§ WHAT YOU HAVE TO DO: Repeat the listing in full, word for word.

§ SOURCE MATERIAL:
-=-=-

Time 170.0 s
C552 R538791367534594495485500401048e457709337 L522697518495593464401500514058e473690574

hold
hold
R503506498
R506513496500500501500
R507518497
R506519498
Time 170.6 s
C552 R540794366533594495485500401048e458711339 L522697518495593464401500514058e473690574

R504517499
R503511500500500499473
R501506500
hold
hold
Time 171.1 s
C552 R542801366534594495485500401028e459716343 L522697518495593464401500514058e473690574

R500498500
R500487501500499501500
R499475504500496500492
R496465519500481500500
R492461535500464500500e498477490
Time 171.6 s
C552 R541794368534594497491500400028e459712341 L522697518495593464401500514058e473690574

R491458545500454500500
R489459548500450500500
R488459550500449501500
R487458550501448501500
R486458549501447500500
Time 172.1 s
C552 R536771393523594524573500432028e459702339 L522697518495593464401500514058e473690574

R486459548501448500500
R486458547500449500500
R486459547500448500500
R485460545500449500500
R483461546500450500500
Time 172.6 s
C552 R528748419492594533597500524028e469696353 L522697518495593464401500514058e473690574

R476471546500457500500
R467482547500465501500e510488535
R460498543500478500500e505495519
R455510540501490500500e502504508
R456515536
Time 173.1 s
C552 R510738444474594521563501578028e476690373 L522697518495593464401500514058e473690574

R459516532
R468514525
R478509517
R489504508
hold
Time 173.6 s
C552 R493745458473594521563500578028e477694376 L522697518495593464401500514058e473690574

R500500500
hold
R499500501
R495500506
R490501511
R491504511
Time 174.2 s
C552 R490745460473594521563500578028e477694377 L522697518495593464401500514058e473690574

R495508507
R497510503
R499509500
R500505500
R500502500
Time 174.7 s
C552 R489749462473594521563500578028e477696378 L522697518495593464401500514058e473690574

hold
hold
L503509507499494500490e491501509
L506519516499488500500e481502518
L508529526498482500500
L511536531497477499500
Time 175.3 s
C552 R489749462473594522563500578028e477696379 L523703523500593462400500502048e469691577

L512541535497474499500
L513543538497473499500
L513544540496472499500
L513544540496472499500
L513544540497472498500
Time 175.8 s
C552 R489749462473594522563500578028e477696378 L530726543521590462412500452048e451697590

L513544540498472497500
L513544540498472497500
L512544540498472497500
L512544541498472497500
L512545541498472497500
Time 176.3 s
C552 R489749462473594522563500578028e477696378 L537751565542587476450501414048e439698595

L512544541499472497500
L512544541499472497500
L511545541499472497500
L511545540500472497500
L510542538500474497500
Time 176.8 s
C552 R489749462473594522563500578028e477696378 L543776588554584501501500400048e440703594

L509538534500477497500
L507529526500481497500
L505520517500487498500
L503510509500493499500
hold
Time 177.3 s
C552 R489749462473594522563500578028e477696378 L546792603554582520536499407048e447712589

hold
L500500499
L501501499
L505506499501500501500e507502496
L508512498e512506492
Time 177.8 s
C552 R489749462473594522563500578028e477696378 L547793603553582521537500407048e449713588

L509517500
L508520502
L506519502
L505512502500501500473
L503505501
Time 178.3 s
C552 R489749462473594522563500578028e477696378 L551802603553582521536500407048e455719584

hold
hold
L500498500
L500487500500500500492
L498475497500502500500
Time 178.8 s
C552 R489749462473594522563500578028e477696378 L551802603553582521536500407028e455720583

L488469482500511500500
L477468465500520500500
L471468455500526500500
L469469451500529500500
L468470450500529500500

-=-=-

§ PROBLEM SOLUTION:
Time 170.0 s
C552 R538791367534594495485500401048e457709337 L522697518495593464401500514058e473690574

hold
hold
R503506498
R506513496500500501500
R507518497
R506519498
Time 170.6 s
C552 R540794366533594495485500401048e458711339 L522697518495593464401500514058e473690574

R504517499
R503511500500500499473
R501506500
hold
hold
Time 171.1 s
C552 R542801366534594495485500401028e459716343 L522697518495593464401500514058e473690574

R500498500
R500487501500499501500
R499475504500496500492
R496465519500481500500
R492461535500464500500e498477490
Time 171.6 s
C552 R541794368534594497491500400028e459712341 L522697518495593464401500514058e473690574

R491458545500454500500
R489459548500450500500
R488459550500449501500
R487458550501448501500
R486458549501447500500
Time 172.1 s
C552 R536771393523594524573500432028e459702339 L522697518495593464401500514058e473690574

R486459548501448500500
R486458547500449500500
R486459547500448500500
R485460545500449500500
R483461546500450500500
Time 172.6 s
C552 R528748419492594533597500524028e469696353 L522697518495593464401500514058e473690574

R476471546500457500500
R467482547500465501500e510488535
R460498543500478500500e505495519
R455510540501490500500e502504508
R456515536
Time 173.1 s
C552 R510738444474594521563501578028e476690373 L522697518495593464401500514058e473690574

R459516532
R468514525
R478509517
R489504508
hold
Time 173.6 s
C552 R493745458473594521563500578028e477694376 L522697518495593464401500514058e473690574

R500500500
hold
R499500501
R495500506
R490501511
R491504511
Time 174.2 s
C552 R490745460473594521563500578028e477694377 L522697518495593464401500514058e473690574

R495508507
R497510503
R499509500
R500505500
R500502500
Time 174.7 s
C552 R489749462473594521563500578028e477696378 L522697518495593464401500514058e473690574

hold
hold
L503509507499494500490e491501509
L506519516499488500500e481502518
L508529526498482500500
L511536531497477499500
Time 175.3 s
C552 R489749462473594522563500578028e477696379 L523703523500593462400500502048e469691577

L512541535497474499500
L513543538497473499500
L513544540496472499500
L513544540496472499500
L513544540497472498500
Time 175.8 s
C552 R489749462473594522563500578028e477696378 L530726543521590462412500452048e451697590

L513544540498472497500
L513544540498472497500
L512544540498472497500
L512544541498472497500
L512545541498472497500
Time 176.3 s
C552 R489749462473594522563500578028e477696378 L537751565542587476450501414048e439698595

L512544541499472497500
L512544541499472497500
L511545541499472497500
L511545540500472497500
L510542538500474497500
Time 176.8 s
C552 R489749462473594522563500578028e477696378 L543776588554584501501500400048e440703594

L509538534500477497500
L507529526500481497500
L505520517500487498500
L503510509500493499500
hold
Time 177.3 s
C552 R489749462473594522563500578028e477696378 L546792603554582520536499407048e447712589

hold
L500500499
L501501499
L505506499501500501500e507502496
L508512498e512506492
Time 177.8 s
C552 R489749462473594522563500578028e477696378 L547793603553582521537500407048e449713588

L509517500
L508520502
L506519502
L505512502500501500473
L503505501
Time 178.3 s
C552 R489749462473594522563500578028e477696378 L551802603553582521536500407048e455719584

hold
hold
L500498500
L500487500500500500492
L498475497500502500500
Time 178.8 s
C552 R489749462473594522563500578028e477696378 L551802603553582521536500407028e455720583

L488469482500511500500
L477468465500520500500
L471468455500526500500
L469469451500529500500
L468470450500529500500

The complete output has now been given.